What are the guidelines around practical sport, recreation and Outdoor Education?

    • Sporting activities during school time that occur on site and which form part of the education program can be undertaken at any time. Types of activities are at the school’s discretion and consideration should be given to whether protocols around hygiene, physical distancing and cleaning of shared equipment can be safely followed when undertaking the activity.
    • Off-site activities that are critical to fulfil course requirements, and which are unable to be completed on school sites or deferred to a later time can be undertaken. If it is necessary for off-site education activities to occur, then risk management processes need to be strictly followed.
    • The group size would need to reflect the minimum number of people required to safely complete the activities and the maximum number of people allowed to comply with the current Tasmanian travel and gathering restrictions which are:
      • 9 June – 26 June – Maximum of 20 people
    • It should be noted that these restrictions are subject to change, based on Public Health advice.
    • Activities involving overnight trips are not to be undertaken.

Some subjects have mandated camps that they have to attend, how do we go about this as there may not be time to hold these camps when we get back to on-campus learning?

Assessment

How can I manage internal assessment in the current situation?

    • It is expected that schools will continue to provide quality teaching and learning, and in doing so may need to be flexible and agile in course delivery.
    • Evidence against each criterion is collected multiple times from different items/assessment tasks across the year of student learning. If a student has not had an opportunity to address a particular criterion at this stage, there will still be time for them to do so.

     

    • Schools should continue to:
      • manage students according to their assessment policies
      • undertake school-based assessments by teachers
      • keep a record of any student work (for example, photocopy, scan or save online, where possible) and school-based assessment already undertaken in 2020
      • plan ahead for students to undertake assessments later in the year if needed
      • ensure your assessment records are backed-up and the results are entered into your systems, as TASC may require these for validation purposes. See also Standards 1, 2, 3, 4 & 5.
    • Regardless of where and how students are learning, they need to abide by the school’s academic integrity policy and TASC’s Academic Integrity Guide.  The school can use a range of methods and supports regarding this and asking for a student signature would be quite appropriate. See Standard 7.

Are TASC external assessments, including written exams going ahead in 2020?

Are Mid-Year Exams a school based decision or does TASC have recommendations on those particular assessments?

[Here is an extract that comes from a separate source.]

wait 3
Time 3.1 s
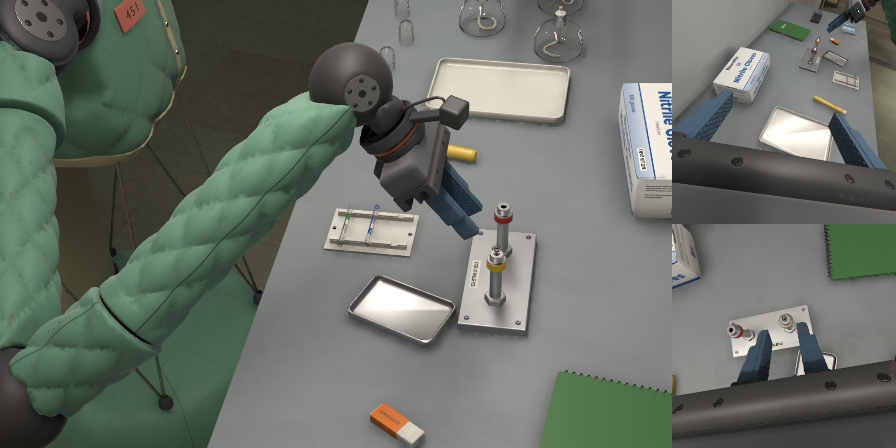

  • Mid-year examinations (their structure, length and timing) are run entirely by schools, should they choose to run them. TASC is not involved in mid-year exams.

How does the current situation impact external assessment?

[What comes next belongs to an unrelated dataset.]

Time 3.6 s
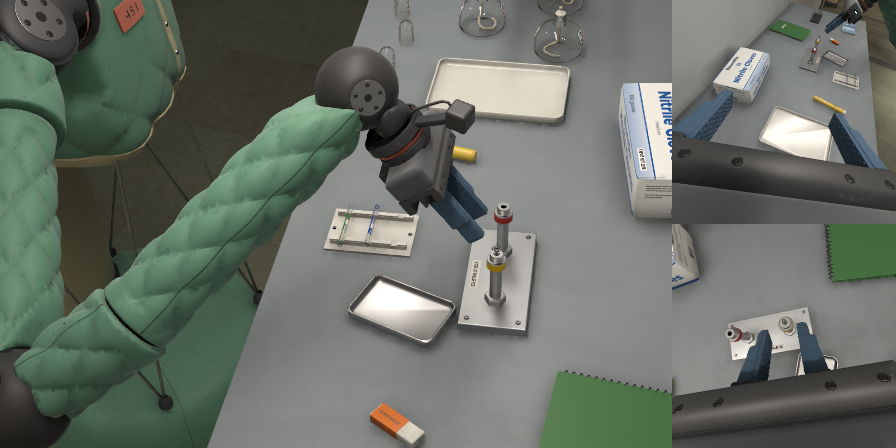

  • Currently TASC still intends to proceed with planned end of year assessments including folios and written exams in November.

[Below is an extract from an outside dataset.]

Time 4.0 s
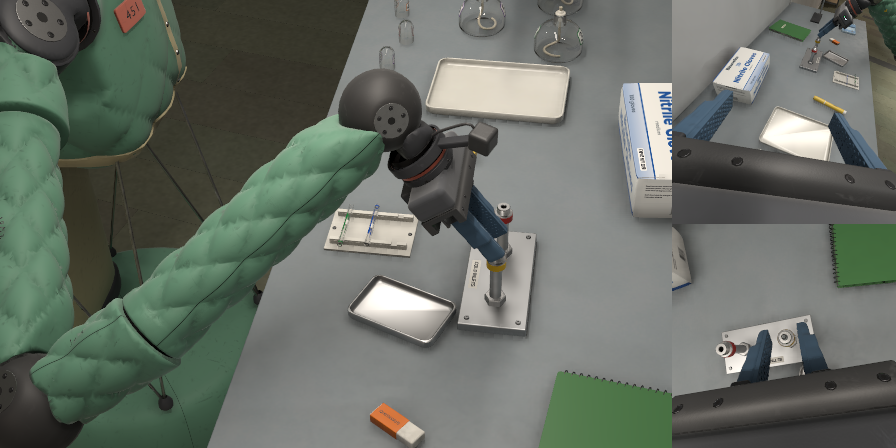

Do teachers need to keep assessment records (and the assessment tasks) for all Level 1-4 TASC accredited courses?

  • Teachers should continue to maintain their assessment records, including their assessment tasks and samples of student work. See Standard 4.

Can exam setters exclude COVID-19 related topics because it will be sensitive for some students?

  • TASC will ensure the external assessment materials do not reference COVID-19 and the pandemic.